Questionné sur ses motivations profondes à tenter sa chance en politique active, Dominic Champagne évoque plusieurs éléments. « J’ai vu les libéraux aller dans le dossier des gaz de schiste, je les ai vus manipuler les esprits. Je suis allé à leur rencontre et j’ai vu la faiblesse des uns et le machiavélisme des autres. C’est entre autres ça qui me donne le goût de sauter sur la patinoire et d’aller dans les coins un peu. »
Mais au-delà des libéraux, il y a le contexte politique général. « Les circonstances m’impressionnent, dit-il. Il y a un retour du discours politique, d’une forme d’engagement véritable qui ne s’inscrit pas bien dans les partis politiques, mais qui est réel. Les citoyens sont préoccupés par la chose publique, la justice sociale, l’équité financière. Et à un certain moment, c’est sur le terrain et dans l’exercice du pouvoir qu’on peut agir. Car une fois qu’on a mobilisé des gens, on a envie que ça se traduise en politique. » Dont acte.
Sauf que Dominic Champagne ne cache pas que la réflexion n’est pas facile. Il mène une carrière prolifique (sept spectacles en tournée l’an dernier, trois créations, de multiples collaborations avec le Cirque du Soleil) qu’il aurait du mal à quitter pour un mandat de quatre ans. « J’ai des shows en cours, des fers au feu, des textes à finir, dit-il. Je suis très habité par la question de savoir que faire pour exercer mon devoir de citoyen. Mais est-ce que je peux donner le meilleur de moi-même à ma société en devenant député indépendant ? Si j’y vais, ce ne sera pas en blague. La réflexion serait plus facile si j’étais sûr de ne pas gagner. »

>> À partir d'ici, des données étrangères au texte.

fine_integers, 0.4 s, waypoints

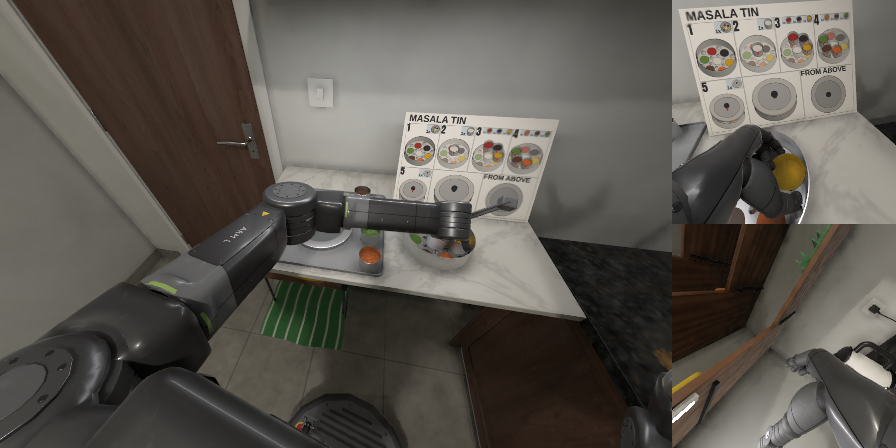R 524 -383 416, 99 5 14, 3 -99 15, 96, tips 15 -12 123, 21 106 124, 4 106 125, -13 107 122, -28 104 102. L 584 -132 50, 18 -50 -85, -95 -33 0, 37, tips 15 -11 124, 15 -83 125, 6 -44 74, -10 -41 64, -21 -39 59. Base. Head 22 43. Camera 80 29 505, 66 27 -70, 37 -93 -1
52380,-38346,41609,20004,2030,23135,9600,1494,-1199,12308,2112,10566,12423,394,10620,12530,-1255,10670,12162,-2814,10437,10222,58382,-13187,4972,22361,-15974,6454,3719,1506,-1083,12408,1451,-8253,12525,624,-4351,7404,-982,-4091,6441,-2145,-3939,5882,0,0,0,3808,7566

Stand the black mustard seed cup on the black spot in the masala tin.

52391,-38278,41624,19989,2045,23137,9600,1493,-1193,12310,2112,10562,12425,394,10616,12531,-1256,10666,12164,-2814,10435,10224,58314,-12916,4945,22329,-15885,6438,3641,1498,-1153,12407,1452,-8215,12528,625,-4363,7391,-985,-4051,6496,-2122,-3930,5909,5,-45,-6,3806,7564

Si Outremont est un bastion libéral depuis de 50 ans, la circonscription est passée dans le camp du NPD au fédéral il y a cinq ans.
Candidats
Par ailleurs, le portrait des candidatures en vue de la prochaine élection se précise de jour en jour. Les 125 candidats du Parti libéral sont ainsi choisis, indiquait hier le parti. Choisis, mais pas tous dévoilés : les libéraux gardent dans leur manche quelques candidats vedettes à annoncer en temps et lieu. Parmi eux, l’ex-députée libérale fédérale d’Ahuntsic, Eleni Bakopanos, promet de faire une chaude lutte à la future candidate péquiste Diane De Courcy, présidente de la Commission scolaire de Montréal, dans Crémazie, selon La Presse canadienne.

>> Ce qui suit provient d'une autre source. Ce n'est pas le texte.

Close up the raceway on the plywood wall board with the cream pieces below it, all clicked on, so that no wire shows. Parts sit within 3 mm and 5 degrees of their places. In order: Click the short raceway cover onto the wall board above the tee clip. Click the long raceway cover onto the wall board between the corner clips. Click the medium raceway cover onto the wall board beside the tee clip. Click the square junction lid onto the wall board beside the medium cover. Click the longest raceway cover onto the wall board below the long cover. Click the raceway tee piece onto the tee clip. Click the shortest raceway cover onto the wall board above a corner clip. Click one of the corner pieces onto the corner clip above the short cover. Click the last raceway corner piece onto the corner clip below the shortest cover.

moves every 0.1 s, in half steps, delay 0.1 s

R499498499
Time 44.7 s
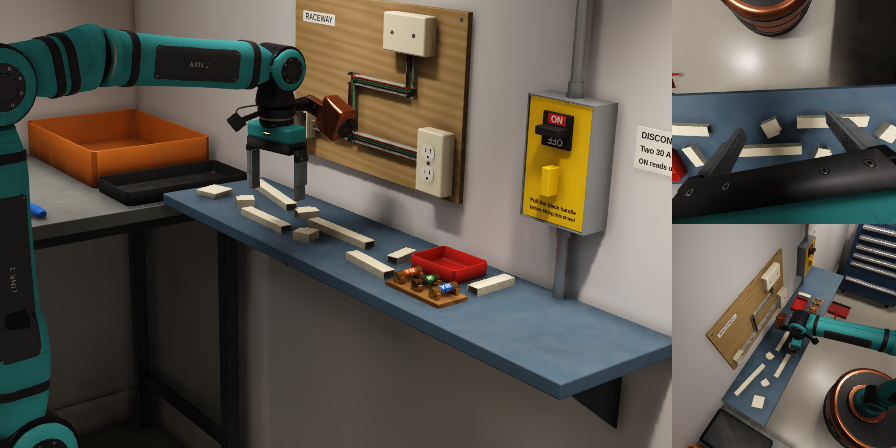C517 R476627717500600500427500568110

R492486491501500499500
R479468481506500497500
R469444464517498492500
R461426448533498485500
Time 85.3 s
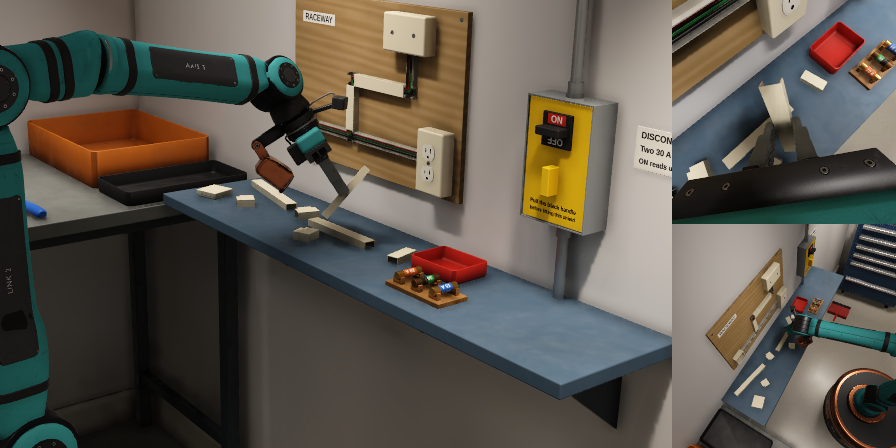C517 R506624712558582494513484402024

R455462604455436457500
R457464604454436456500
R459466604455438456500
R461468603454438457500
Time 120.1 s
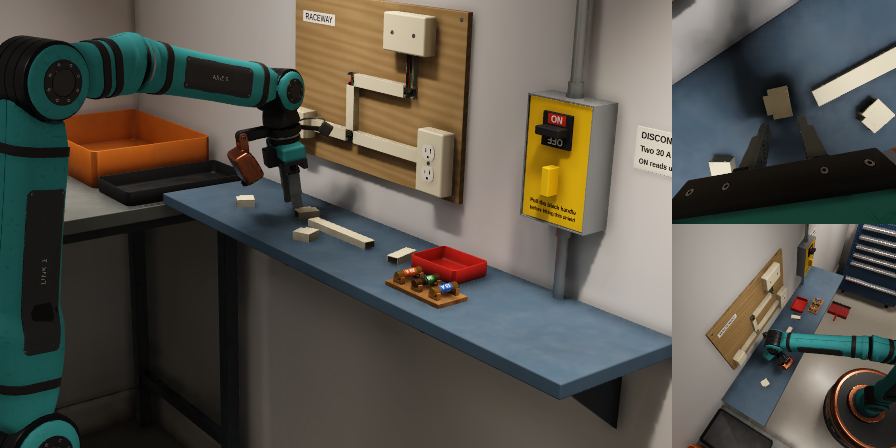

Mme Bakopanos a été dans le passé permanente au PLQ et a oeuvré sur les questions de relations interculturelles dans les cabinets politiques à l’ère du premier ministre Robert Bourassa, avant de passer à la scène fédérale. D’origine grecque, elle a été élue députée fédérale de Saint-Denis, en 1993, puis d’Ahuntsic de 1997 à 2006, alors que la candidate bloquiste Maria Mourani lui faisait mordre la poussière.

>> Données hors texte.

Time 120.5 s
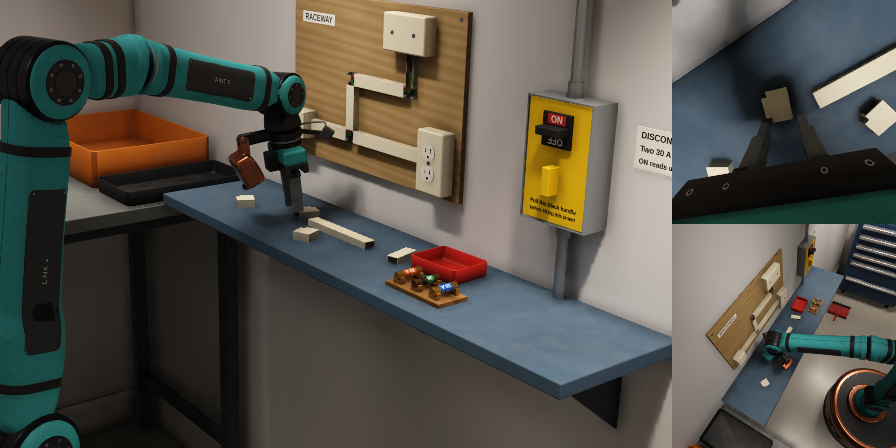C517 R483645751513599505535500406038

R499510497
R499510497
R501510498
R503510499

Dans Richmond, en Estrie, le PLQ fera confiance à Karine Vallières, qui tentera de succéder à son père, le ministre Yvon Vallières, bientôt à la retraite, au terme de son mandat. Elle devra affronter le député péquiste Étienne-Alexis Boucher, qui passe de Johnson à Richmond, en raison du redécoupage de la carte électorale.